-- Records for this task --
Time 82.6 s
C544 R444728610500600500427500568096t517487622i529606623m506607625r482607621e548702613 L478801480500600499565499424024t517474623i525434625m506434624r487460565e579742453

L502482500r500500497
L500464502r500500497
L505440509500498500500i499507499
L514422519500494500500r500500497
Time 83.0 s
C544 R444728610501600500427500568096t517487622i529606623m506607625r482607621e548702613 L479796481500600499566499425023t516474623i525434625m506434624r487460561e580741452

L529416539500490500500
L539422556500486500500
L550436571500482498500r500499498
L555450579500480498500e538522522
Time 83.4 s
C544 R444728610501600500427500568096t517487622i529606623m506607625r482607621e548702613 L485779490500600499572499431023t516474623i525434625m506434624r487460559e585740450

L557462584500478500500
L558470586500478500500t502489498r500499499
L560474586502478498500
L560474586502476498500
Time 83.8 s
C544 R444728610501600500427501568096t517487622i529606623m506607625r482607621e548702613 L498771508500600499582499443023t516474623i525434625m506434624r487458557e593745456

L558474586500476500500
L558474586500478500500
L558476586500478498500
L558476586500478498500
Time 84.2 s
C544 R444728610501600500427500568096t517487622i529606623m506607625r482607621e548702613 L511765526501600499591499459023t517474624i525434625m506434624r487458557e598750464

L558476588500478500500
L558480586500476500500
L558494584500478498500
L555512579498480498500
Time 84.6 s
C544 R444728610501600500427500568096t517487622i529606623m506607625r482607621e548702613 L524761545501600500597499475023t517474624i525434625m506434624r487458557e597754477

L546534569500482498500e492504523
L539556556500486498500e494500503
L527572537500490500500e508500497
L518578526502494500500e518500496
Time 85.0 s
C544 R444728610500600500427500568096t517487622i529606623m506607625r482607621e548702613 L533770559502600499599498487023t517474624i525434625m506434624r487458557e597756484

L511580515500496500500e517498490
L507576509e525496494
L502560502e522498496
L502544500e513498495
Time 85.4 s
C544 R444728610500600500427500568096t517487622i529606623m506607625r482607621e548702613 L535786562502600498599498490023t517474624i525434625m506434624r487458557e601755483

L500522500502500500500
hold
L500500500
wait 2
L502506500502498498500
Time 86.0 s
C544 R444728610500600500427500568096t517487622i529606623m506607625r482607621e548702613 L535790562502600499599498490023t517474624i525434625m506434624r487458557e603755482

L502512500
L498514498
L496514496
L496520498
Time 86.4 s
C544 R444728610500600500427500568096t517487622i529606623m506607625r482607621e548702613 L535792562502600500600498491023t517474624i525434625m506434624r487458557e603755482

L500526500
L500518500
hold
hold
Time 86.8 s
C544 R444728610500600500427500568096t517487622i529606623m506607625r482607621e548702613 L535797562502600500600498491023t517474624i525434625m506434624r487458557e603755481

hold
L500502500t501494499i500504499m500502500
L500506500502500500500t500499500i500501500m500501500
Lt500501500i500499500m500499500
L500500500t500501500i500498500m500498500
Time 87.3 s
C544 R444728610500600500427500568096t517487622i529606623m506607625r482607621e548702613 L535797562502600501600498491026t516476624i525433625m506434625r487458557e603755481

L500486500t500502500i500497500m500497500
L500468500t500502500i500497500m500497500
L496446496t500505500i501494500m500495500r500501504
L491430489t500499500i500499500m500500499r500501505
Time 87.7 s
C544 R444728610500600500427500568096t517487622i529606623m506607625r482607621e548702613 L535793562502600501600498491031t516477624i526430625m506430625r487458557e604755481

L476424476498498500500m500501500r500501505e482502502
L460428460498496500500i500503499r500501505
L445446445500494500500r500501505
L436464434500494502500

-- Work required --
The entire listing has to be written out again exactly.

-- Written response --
Time 82.6 s
C544 R444728610500600500427500568096t517487622i529606623m506607625r482607621e548702613 L478801480500600499565499424024t517474623i525434625m506434624r487460565e579742453

L502482500r500500497
L500464502r500500497
L505440509500498500500i499507499
L514422519500494500500r500500497
Time 83.0 s
C544 R444728610501600500427500568096t517487622i529606623m506607625r482607621e548702613 L479796481500600499566499425023t516474623i525434625m506434624r487460561e580741452

L529416539500490500500
L539422556500486500500
L550436571500482498500r500499498
L555450579500480498500e538522522
Time 83.4 s
C544 R444728610501600500427500568096t517487622i529606623m506607625r482607621e548702613 L485779490500600499572499431023t516474623i525434625m506434624r487460559e585740450

L557462584500478500500
L558470586500478500500t502489498r500499499
L560474586502478498500
L560474586502476498500
Time 83.8 s
C544 R444728610501600500427501568096t517487622i529606623m506607625r482607621e548702613 L498771508500600499582499443023t516474623i525434625m506434624r487458557e593745456

L558474586500476500500
L558474586500478500500
L558476586500478498500
L558476586500478498500
Time 84.2 s
C544 R444728610501600500427500568096t517487622i529606623m506607625r482607621e548702613 L511765526501600499591499459023t517474624i525434625m506434624r487458557e598750464

L558476588500478500500
L558480586500476500500
L558494584500478498500
L555512579498480498500
Time 84.6 s
C544 R444728610501600500427500568096t517487622i529606623m506607625r482607621e548702613 L524761545501600500597499475023t517474624i525434625m506434624r487458557e597754477

L546534569500482498500e492504523
L539556556500486498500e494500503
L527572537500490500500e508500497
L518578526502494500500e518500496
Time 85.0 s
C544 R444728610500600500427500568096t517487622i529606623m506607625r482607621e548702613 L533770559502600499599498487023t517474624i525434625m506434624r487458557e597756484

L511580515500496500500e517498490
L507576509e525496494
L502560502e522498496
L502544500e513498495
Time 85.4 s
C544 R444728610500600500427500568096t517487622i529606623m506607625r482607621e548702613 L535786562502600498599498490023t517474624i525434625m506434624r487458557e601755483

L500522500502500500500
hold
L500500500
wait 2
L502506500502498498500
Time 86.0 s
C544 R444728610500600500427500568096t517487622i529606623m506607625r482607621e548702613 L535790562502600499599498490023t517474624i525434625m506434624r487458557e603755482

L502512500
L498514498
L496514496
L496520498
Time 86.4 s
C544 R444728610500600500427500568096t517487622i529606623m506607625r482607621e548702613 L535792562502600500600498491023t517474624i525434625m506434624r487458557e603755482

L500526500
L500518500
hold
hold
Time 86.8 s
C544 R444728610500600500427500568096t517487622i529606623m506607625r482607621e548702613 L535797562502600500600498491023t517474624i525434625m506434624r487458557e603755481

hold
L500502500t501494499i500504499m500502500
L500506500502500500500t500499500i500501500m500501500
Lt500501500i500499500m500499500
L500500500t500501500i500498500m500498500
Time 87.3 s
C544 R444728610500600500427500568096t517487622i529606623m506607625r482607621e548702613 L535797562502600501600498491026t516476624i525433625m506434625r487458557e603755481

L500486500t500502500i500497500m500497500
L500468500t500502500i500497500m500497500
L496446496t500505500i501494500m500495500r500501504
L491430489t500499500i500499500m500500499r500501505
Time 87.7 s
C544 R444728610500600500427500568096t517487622i529606623m506607625r482607621e548702613 L535793562502600501600498491031t516477624i526430625m506430625r487458557e604755481

L476424476498498500500m500501500r500501505e482502502
L460428460498496500500i500503499r500501505
L445446445500494500500r500501505
L436464434500494502500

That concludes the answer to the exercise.